Dengan adanya peyeum alias tape singkong juga menjadikan minum ini semakin diyakini berasal dari Tanah Pajajaran. Adapun komposisi es goyobod lainnya, yakni roti, tape ketan, santan, serutan kelapa muda, gula dan terkadang ditambah pacar cina dan susu kental manis. Dan tentu saja es batu, agar segar di mulut.
Ari, salah seorang penjual goyobod di Jalan Kebon Gedang, Kota Bandung mengaku kebanjiran pembeli pada bulan Ramadan ini. Apalagi menjelang buka puasa, terkadang perlu ada yang membantu untuk menyajikan kepada pembeli. Artinya, minuman dingin asli Jawa Barat ini banyak diburu.
“Saya juga jualan es krim sama es lain-lainnya, tapi goyobod ini yang habis-habis terus,” ujar Ari, Minggu (12/6/2016).
Dia membanderol es goyobodnya Rp. 10 ribu untuk satu mangkok. Dengan porsi yang banyak, cukup bila dinikmati untuk berdua. Ari sampaikan baru menjual Goyobod ini sejak satu tahun terakhir.

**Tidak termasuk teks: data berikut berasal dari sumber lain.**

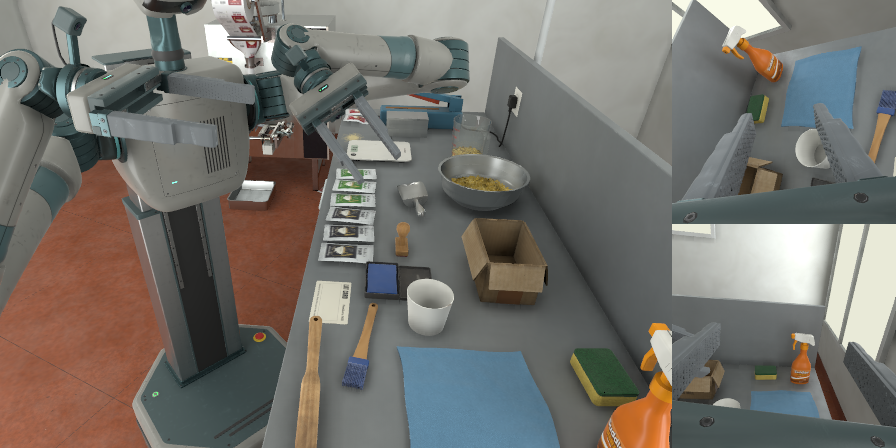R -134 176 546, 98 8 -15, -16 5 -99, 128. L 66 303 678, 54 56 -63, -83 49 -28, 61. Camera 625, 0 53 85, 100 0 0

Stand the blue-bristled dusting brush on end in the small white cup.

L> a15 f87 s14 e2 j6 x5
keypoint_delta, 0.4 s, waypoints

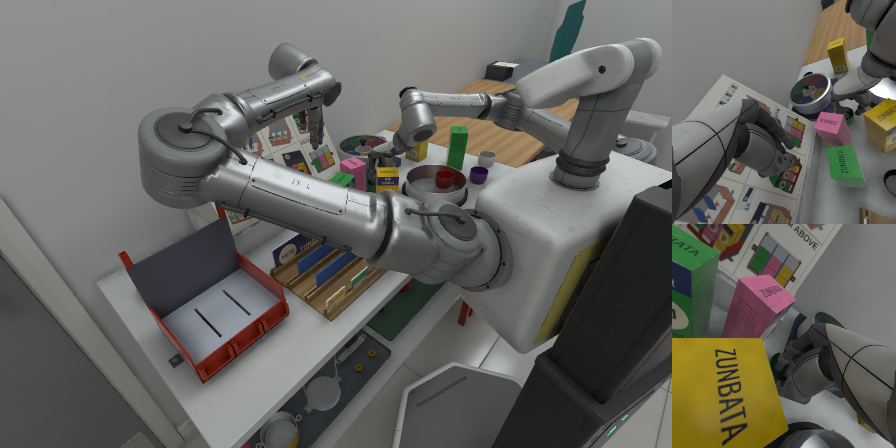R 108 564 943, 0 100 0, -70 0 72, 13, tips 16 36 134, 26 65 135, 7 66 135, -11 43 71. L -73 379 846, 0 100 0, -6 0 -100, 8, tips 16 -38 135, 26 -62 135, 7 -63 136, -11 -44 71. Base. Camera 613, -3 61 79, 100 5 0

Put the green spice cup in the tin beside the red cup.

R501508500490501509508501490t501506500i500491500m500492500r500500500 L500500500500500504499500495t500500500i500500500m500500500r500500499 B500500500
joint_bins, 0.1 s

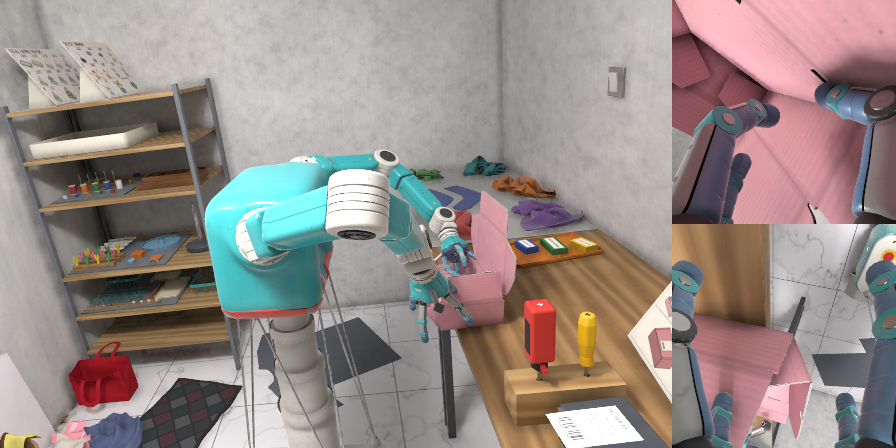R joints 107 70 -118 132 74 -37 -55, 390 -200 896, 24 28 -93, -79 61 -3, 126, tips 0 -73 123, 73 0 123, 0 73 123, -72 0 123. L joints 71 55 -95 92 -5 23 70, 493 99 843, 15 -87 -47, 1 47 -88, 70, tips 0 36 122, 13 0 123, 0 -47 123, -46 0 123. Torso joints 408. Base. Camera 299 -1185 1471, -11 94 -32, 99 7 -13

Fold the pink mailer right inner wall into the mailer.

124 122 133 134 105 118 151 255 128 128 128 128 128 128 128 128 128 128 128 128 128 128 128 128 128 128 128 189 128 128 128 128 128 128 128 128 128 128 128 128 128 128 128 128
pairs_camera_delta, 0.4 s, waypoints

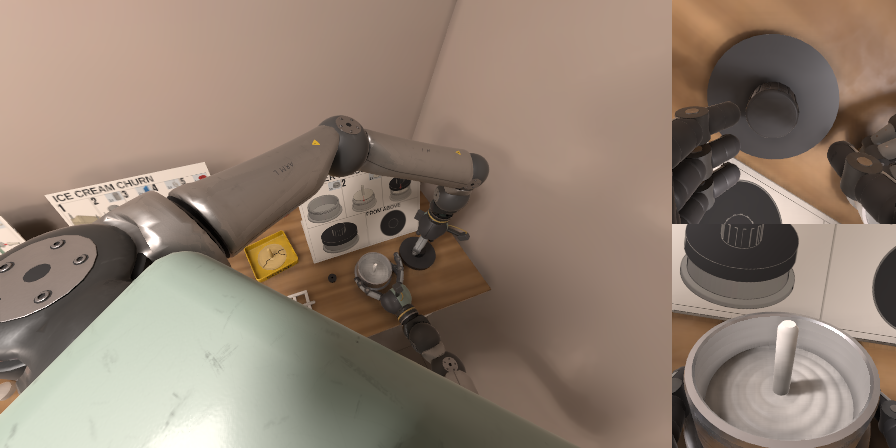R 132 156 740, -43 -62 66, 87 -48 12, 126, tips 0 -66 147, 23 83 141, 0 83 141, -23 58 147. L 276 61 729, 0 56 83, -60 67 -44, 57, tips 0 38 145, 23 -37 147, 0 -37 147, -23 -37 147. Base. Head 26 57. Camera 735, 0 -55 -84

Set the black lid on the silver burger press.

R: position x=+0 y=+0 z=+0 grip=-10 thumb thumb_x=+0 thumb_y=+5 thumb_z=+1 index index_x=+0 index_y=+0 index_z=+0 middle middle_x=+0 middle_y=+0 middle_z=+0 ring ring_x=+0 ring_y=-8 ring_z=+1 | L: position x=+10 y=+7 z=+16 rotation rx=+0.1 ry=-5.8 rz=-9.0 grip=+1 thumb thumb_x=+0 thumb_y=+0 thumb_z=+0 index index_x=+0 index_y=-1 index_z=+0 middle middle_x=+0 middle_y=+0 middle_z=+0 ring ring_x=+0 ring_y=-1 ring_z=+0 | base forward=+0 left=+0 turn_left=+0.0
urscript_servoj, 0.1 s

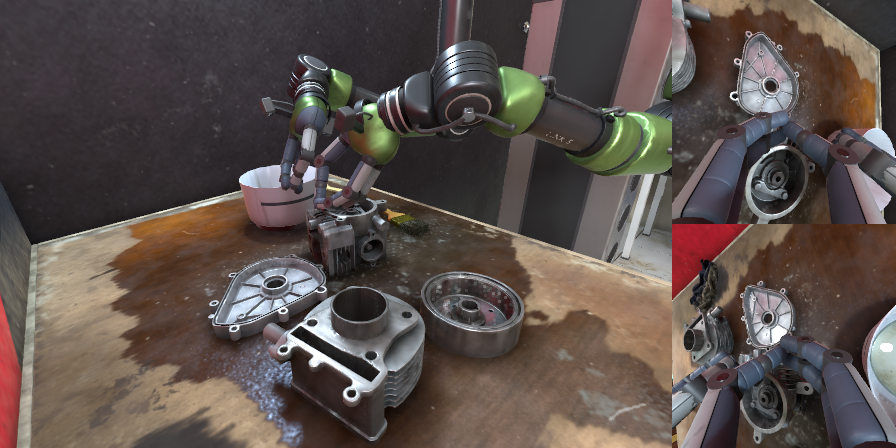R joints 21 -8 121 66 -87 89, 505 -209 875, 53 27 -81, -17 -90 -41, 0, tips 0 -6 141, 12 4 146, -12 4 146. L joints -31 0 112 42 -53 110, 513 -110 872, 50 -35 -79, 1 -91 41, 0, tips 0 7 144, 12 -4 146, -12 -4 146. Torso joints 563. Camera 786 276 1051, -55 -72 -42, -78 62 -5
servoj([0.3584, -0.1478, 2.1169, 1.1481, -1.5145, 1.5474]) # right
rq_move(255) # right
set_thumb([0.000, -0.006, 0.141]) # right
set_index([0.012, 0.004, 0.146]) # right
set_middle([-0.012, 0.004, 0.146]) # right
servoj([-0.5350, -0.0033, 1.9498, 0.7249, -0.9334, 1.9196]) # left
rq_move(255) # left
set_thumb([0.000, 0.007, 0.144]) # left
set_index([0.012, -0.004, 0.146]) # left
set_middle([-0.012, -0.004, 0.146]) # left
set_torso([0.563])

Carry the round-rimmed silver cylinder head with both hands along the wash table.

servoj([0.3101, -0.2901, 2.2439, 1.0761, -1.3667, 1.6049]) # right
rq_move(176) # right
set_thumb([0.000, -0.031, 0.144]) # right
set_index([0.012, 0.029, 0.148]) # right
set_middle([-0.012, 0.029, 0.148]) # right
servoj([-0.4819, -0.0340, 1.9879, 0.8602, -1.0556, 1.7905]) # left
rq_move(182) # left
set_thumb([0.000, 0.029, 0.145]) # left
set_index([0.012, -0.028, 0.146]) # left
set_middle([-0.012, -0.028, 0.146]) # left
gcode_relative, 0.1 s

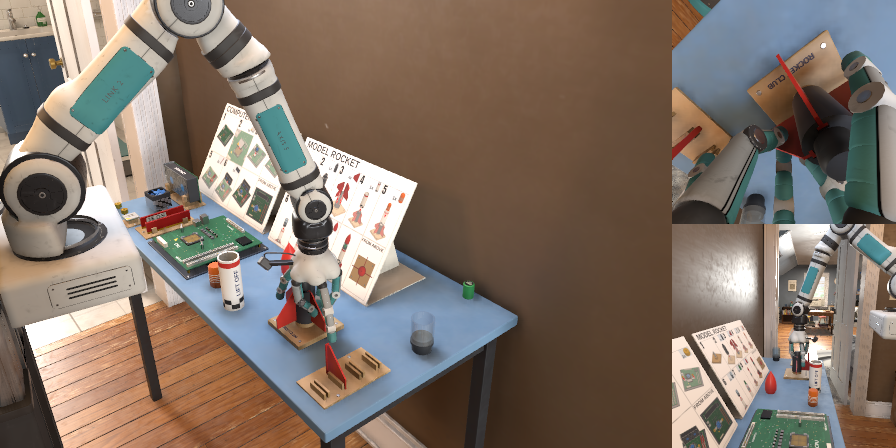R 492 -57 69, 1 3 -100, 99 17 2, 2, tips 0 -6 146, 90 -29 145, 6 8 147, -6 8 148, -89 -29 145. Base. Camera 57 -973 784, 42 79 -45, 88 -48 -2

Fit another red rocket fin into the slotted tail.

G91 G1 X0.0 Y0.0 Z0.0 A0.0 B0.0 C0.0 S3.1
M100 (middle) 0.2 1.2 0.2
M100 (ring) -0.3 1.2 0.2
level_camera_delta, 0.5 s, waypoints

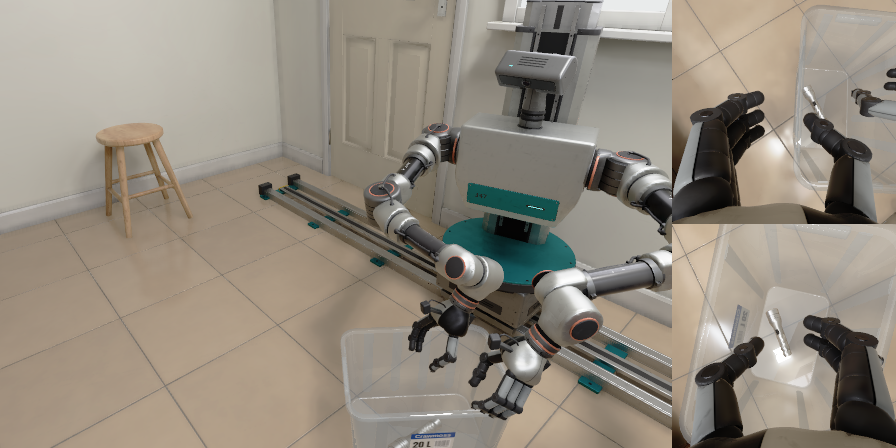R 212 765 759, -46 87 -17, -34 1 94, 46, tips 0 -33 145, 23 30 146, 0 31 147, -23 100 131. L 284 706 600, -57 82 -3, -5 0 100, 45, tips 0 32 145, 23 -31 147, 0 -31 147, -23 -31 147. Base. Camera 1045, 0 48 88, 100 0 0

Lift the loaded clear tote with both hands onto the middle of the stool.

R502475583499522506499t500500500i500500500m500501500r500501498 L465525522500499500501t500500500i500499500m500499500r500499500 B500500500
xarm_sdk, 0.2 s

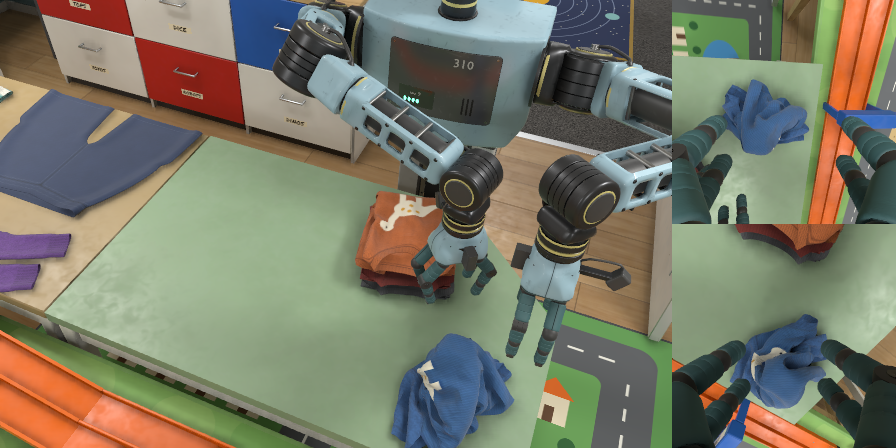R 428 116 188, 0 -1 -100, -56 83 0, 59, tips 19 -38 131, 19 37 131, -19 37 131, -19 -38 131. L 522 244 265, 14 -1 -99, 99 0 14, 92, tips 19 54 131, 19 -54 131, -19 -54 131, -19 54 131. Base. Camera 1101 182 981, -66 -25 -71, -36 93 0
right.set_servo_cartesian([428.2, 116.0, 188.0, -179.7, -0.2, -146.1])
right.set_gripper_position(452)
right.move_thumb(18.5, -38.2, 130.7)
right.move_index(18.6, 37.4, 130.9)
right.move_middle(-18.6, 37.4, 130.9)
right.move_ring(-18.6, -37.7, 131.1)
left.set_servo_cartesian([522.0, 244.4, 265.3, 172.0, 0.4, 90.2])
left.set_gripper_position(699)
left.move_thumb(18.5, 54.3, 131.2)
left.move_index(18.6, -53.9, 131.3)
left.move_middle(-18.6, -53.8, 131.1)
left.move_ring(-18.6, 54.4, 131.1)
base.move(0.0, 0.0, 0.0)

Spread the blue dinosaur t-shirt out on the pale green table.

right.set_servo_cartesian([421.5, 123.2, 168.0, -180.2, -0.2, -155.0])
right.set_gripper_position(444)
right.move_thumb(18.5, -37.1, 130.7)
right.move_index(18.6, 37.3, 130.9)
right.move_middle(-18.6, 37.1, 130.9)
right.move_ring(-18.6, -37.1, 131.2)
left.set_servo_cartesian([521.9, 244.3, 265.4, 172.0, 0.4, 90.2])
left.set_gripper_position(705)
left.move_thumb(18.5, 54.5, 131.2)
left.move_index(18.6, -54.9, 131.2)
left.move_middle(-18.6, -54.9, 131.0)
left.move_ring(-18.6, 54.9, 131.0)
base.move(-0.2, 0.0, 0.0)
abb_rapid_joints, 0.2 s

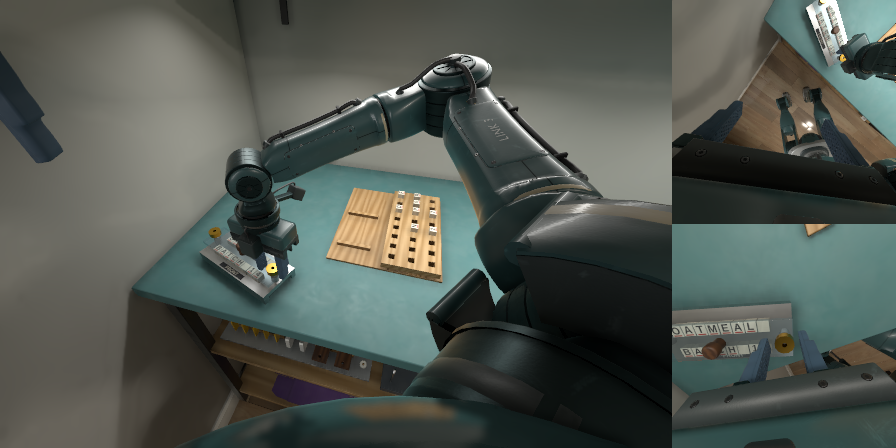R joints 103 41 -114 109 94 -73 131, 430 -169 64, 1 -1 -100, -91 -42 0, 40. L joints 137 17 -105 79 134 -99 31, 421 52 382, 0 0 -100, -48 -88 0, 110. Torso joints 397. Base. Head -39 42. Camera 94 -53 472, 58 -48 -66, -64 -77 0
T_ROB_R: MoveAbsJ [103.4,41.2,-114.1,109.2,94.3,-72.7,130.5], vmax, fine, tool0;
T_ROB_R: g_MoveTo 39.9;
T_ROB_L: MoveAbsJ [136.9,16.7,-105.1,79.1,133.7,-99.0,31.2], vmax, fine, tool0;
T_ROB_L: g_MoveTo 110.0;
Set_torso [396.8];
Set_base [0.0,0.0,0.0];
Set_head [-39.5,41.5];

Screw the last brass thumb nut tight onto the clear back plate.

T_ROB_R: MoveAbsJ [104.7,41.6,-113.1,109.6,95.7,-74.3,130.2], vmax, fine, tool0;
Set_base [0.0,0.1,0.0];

“Bandung kan sekarang enggak dingin lagi, kalau siang panas sekali jadi punya ide buat jualan ini,” katanya.
Kendati nikmat disantap saat berbuka puasa, namun ada baiknya jika lebih dulu menyantap makanan berat seperti nasi. Walaupun memang beberapa informasi menyebut tape singkong memiliki khasiat menyembuhkan penyakit lambung seperti maag.
“Iya kan ini dingin juga, lebih baik kan makan dulu biar enggak kosong baru minum es goyobod ini dijamin segar,” pungkasnya.